そんなの観戦して何が楽しいっていうの?」
「それも貴族たる身の縁で御座います。」
「あーはいはい。にしてもセバス、あんたよく追いついたわね……」
遠くの方でまだ声がする。
ツララから言われて気付いたが、魔法使いみたいな格好をしていたから周りから少し視線を感じていたのだろうか。と思うと同時に魔法使いってそもそもどんな格好なんだと疑問も感じた。
暑い中、ローブを着る事もないだろうとその場で脱ぐ。決して言われた訳ではなく暑いから。
ホラ、黒って熱を吸収しやすいし。と少し言い訳じみた事をブツブツ言いながら世界樹を離れていく。
【シズクサイド・王都図書館ラスランカ】
「……あった!これだわ。」
山積みの本の中にあった一冊の本のさらにその中から薄い本を見つける。
それはまるで何かから隠すかのように本の中に空洞まで作られていた。
「えっと、神と称えられた男の最後……。【アスクール消滅事件】について?」
本を読み進めるシズク
王国、アルジミアはとんでもない失態をやらかしてしまった。
これを世間に公表するのはまず不可能だ。可能だと考える馬鹿はまず存在しない。
存在しようものなら死刑か、あるいは存在そのものを消される程の重罪を担うであろう。
だが、この事実を人の記憶に留めているだけでは、いずれどこかで必ず途絶えてしまう。
忘れ去られてしまう。神の最期を。
ならばと、筆を取りそれを文字にだけでもここに記しておくべきだと私は考えた。
私はこれを【アスクール消滅事件】と題しよう。
まず、アスクールとは、アルジミア王国最北端の小さな村であった。
200人にも満たない村であったが、この村は神と称えられたセクルト・リュビアラスクが生まれ育った村である。
村で騒動が起こらないために世間には公表はされず、知っている者は少なかったらしい。
魔法歴1690年の王都アルターナ襲撃事件についてはご存知だろうか。
当時の王都は壊滅寸前だった。
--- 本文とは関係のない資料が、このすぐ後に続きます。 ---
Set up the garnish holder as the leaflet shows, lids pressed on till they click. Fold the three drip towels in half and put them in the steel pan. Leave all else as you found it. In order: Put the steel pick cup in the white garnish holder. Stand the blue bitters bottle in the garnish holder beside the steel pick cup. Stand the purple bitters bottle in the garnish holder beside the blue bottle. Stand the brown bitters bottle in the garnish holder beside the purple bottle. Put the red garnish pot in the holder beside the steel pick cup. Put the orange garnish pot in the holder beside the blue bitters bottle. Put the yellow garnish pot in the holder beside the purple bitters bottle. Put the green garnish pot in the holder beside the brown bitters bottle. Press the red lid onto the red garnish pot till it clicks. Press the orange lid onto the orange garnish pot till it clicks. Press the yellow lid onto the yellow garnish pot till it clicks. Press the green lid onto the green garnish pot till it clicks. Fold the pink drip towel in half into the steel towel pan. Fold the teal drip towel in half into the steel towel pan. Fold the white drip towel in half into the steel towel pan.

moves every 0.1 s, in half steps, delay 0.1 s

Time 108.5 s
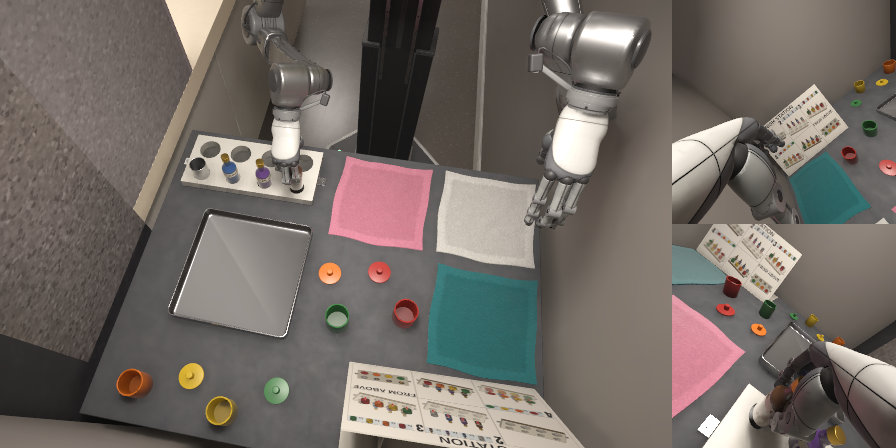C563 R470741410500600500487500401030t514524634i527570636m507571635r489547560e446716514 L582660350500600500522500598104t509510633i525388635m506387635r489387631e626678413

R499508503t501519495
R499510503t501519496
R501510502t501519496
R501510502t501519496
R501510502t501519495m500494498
いくつもの命が奪われ王都に住んでいた王族や貴族達も数名命を失った。運良く私は生き残ってしまったが……。
そして、この危機的状況を救い出したのがあのセクルト・リュビアラスクだ。
この偉業で彼は瞬く間に世界に名を轟かせていった。
だが、彼はすでに引退していた身だったため、何年もかかった王都の復旧活動の目処が見えるとすぐに故郷へ帰っていってしまった。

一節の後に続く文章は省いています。